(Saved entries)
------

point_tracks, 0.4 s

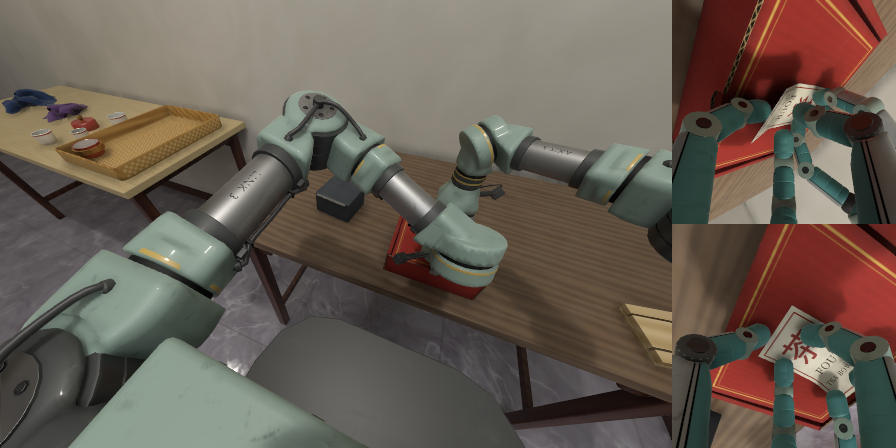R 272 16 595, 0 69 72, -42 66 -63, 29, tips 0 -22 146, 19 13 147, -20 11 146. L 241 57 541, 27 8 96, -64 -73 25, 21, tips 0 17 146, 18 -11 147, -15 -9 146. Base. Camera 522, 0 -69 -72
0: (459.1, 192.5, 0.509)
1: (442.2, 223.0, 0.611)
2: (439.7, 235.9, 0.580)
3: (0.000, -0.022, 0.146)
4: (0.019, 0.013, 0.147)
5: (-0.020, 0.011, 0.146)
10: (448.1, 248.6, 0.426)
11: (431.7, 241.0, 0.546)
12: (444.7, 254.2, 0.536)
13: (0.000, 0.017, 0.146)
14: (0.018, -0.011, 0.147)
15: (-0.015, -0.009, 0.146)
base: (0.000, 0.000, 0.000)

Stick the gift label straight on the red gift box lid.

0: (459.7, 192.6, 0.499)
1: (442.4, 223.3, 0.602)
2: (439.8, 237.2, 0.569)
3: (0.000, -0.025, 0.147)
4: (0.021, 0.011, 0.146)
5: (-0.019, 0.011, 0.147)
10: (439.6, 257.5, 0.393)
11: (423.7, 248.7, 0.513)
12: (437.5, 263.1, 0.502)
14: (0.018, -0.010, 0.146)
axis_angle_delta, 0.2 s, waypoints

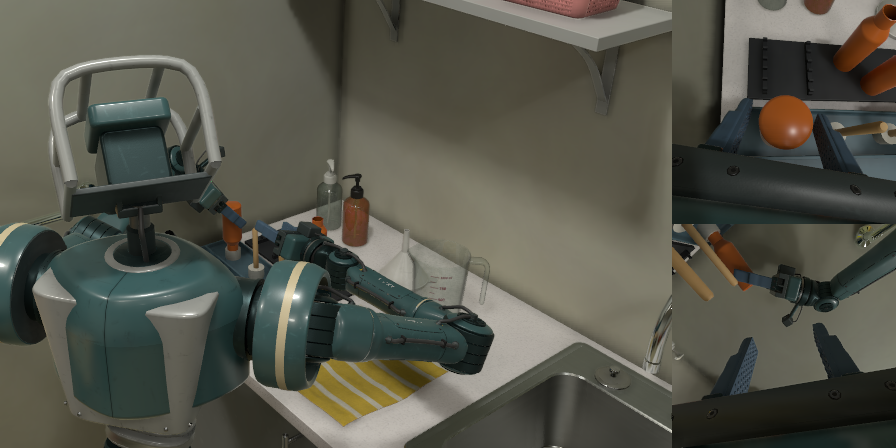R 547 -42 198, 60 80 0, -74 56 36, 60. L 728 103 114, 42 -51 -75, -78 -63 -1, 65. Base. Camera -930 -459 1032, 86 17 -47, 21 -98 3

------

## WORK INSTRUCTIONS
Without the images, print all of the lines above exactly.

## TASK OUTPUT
point_tracks, 0.4 s

R 272 16 595, 0 69 72, -42 66 -63, 29, tips 0 -22 146, 19 13 147, -20 11 146. L 241 57 541, 27 8 96, -64 -73 25, 21, tips 0 17 146, 18 -11 147, -15 -9 146. Base. Camera 522, 0 -69 -72
0: (459.1, 192.5, 0.509)
1: (442.2, 223.0, 0.611)
2: (439.7, 235.9, 0.580)
3: (0.000, -0.022, 0.146)
4: (0.019, 0.013, 0.147)
5: (-0.020, 0.011, 0.146)
10: (448.1, 248.6, 0.426)
11: (431.7, 241.0, 0.546)
12: (444.7, 254.2, 0.536)
13: (0.000, 0.017, 0.146)
14: (0.018, -0.011, 0.147)
15: (-0.015, -0.009, 0.146)
base: (0.000, 0.000, 0.000)

Stick the gift label straight on the red gift box lid.

0: (459.7, 192.6, 0.499)
1: (442.4, 223.3, 0.602)
2: (439.8, 237.2, 0.569)
3: (0.000, -0.025, 0.147)
4: (0.021, 0.011, 0.146)
5: (-0.019, 0.011, 0.147)
10: (439.6, 257.5, 0.393)
11: (423.7, 248.7, 0.513)
12: (437.5, 263.1, 0.502)
14: (0.018, -0.010, 0.146)
axis_angle_delta, 0.2 s, waypoints

R 547 -42 198, 60 80 0, -74 56 36, 60. L 728 103 114, 42 -51 -75, -78 -63 -1, 65. Base. Camera -930 -459 1032, 86 17 -47, 21 -98 3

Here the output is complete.